Да от долей тех копеечных в карманах оседало. Да еще несколько секретов дядя Миша шепнул.
В последний вечер захватил я шесть бутылок коньяка, надел новые туфли лакированные, пошел к дяде Мише.
— Дурак, — говорит дядя Миша. — Ты, — говорит, — эти бутылки своему председателю отдай, чтоб он и на следующее лето твою кандидатуру на собрании выдвинул.
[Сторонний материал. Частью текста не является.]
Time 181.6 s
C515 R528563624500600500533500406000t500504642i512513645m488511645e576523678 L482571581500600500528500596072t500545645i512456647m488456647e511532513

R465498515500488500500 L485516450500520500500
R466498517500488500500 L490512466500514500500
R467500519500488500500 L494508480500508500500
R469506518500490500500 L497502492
— Нет, — отвечаю, — у тебя, может, и своих много, но возьми и мои тоже. Возьми их от меня на память. Если не нравятся — разбей об стенку. Но я тебе их принес и обратно не заберу.
Взял он их.
— Я, — говорю, — две недели торговал. А вы сколько?
— Мне, — отвечает, — семьдесят три сейчас, а пошел я в коммерцию с шести лет. При государе Николае Александровиче.
— Вы за свою жизнь, наверное, всем торговали?
— Нет, — отвечает, — только шнурками.
— А если б золотом пришлось торговать, сумели бы?
— Сумел бы. Но не думай, что на золоте проще деньги делать, чем на других вещах. Вдобавок все наперед знают, что ты миллионер подпольный. На шнурках больше заработать можно и спокойнее с ними.
— А чем тяжелее всего торговать?
— Спичками. Наука — исключительной сложности. Но если овладеть ею, то миллион за год сколотить можно.
— Вы, дядя Миша, если бы в капиталистическом мире жили, то давно миллионером были…
На это он промолчал.
— А у нас-то в социализме не развернешься, быстро расстреляют.
— Нет, — не соглашается дядя Миша, — и при социализме не всех миллионеров расстреливают. Нужно только десятку трубочкой свернуть — и милиционеру в кармашек. Тогда не расстреляют.
А еще говорил дядя Миша, что деньги собирать не надо. Их тратить надо. Ради них на преступление идти не стоит и рисковать из-за них незачем. Не стоят они того. Другое дело, если они сами к рукам липнут — тут уж судьбе противиться не нужно. Бери их и наслаждайся. А на земле нет такого места, нет такого человека, к которому бы миллион сам в руки не шел. Правда, многие этих возможностей просто не видят, не используют. И, сказав это, он трижды повторил, что счастье не в деньгах. А в чем счастье, он мне не сказал.
Редко дядя Миша мне снится. Трудно сказать почему, но в те ночи, когда добрый старик приходит ко мне на пыльный базар, я плачу во сне. В жизни я редко плакал, даже и в детстве. А во сне — только когда его вижу. Шепчет дядя Миша на ухо мудрость жизни, а я все запоминаю и радуюсь, что ничего не упустил. И все им сказанное в уме стараюсь удержать до пробуждения. Все просто, истины — прописные. Но просыпаюсь — и не помню ничего.
Разбудил меня лучик яркого света. Потянулся я и улыбнулся мыслям своим. Долго вспоминал, что мне дядя Миша на ухо шептал. Нет, не помню. А было что-то важное, чего никак забывать нельзя.
Из тысячи правил только самый маленький кусочек остался: людям улыбаться надо.